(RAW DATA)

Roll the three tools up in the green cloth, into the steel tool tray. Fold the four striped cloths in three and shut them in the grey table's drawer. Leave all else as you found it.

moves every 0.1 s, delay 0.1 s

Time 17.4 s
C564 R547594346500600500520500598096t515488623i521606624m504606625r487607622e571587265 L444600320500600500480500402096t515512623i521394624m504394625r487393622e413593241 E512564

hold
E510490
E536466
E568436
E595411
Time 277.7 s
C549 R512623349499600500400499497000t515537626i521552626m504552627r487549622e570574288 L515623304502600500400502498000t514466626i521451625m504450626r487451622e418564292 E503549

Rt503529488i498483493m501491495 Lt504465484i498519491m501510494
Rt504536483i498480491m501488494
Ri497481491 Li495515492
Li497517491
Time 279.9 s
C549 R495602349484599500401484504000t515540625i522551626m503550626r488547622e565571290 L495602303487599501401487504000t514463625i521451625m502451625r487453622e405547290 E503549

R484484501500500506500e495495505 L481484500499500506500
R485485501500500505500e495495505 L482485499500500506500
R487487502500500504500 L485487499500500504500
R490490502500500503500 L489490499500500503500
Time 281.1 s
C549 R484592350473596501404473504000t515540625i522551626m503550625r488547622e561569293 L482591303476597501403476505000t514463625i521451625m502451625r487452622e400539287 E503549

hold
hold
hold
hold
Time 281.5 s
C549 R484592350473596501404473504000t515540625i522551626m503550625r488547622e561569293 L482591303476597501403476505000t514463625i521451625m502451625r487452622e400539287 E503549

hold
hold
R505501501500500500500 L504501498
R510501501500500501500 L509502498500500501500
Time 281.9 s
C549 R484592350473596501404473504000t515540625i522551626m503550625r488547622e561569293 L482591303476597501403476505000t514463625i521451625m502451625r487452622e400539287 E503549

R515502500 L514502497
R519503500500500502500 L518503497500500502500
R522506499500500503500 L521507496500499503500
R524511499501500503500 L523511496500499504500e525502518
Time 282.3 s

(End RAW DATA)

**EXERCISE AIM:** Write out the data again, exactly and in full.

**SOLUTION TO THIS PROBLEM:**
Roll the three tools up in the green cloth, into the steel tool tray. Fold the four striped cloths in three and shut them in the grey table's drawer. Leave all else as you found it.

moves every 0.1 s, delay 0.1 s

Time 17.4 s
C564 R547594346500600500520500598096t515488623i521606624m504606625r487607622e571587265 L444600320500600500480500402096t515512623i521394624m504394625r487393622e413593241 E512564

hold
E510490
E536466
E568436
E595411
Time 277.7 s
C549 R512623349499600500400499497000t515537626i521552626m504552627r487549622e570574288 L515623304502600500400502498000t514466626i521451625m504450626r487451622e418564292 E503549

Rt503529488i498483493m501491495 Lt504465484i498519491m501510494
Rt504536483i498480491m501488494
Ri497481491 Li495515492
Li497517491
Time 279.9 s
C549 R495602349484599500401484504000t515540625i522551626m503550626r488547622e565571290 L495602303487599501401487504000t514463625i521451625m502451625r487453622e405547290 E503549

R484484501500500506500e495495505 L481484500499500506500
R485485501500500505500e495495505 L482485499500500506500
R487487502500500504500 L485487499500500504500
R490490502500500503500 L489490499500500503500
Time 281.1 s
C549 R484592350473596501404473504000t515540625i522551626m503550625r488547622e561569293 L482591303476597501403476505000t514463625i521451625m502451625r487452622e400539287 E503549

hold
hold
hold
hold
Time 281.5 s
C549 R484592350473596501404473504000t515540625i522551626m503550625r488547622e561569293 L482591303476597501403476505000t514463625i521451625m502451625r487452622e400539287 E503549

hold
hold
R505501501500500500500 L504501498
R510501501500500501500 L509502498500500501500
Time 281.9 s
C549 R484592350473596501404473504000t515540625i522551626m503550625r488547622e561569293 L482591303476597501403476505000t514463625i521451625m502451625r487452622e400539287 E503549

R515502500 L514502497
R519503500500500502500 L518503497500500502500
R522506499500500503500 L521507496500499503500
R524511499501500503500 L523511496500499504500e525502518
Time 282.3 s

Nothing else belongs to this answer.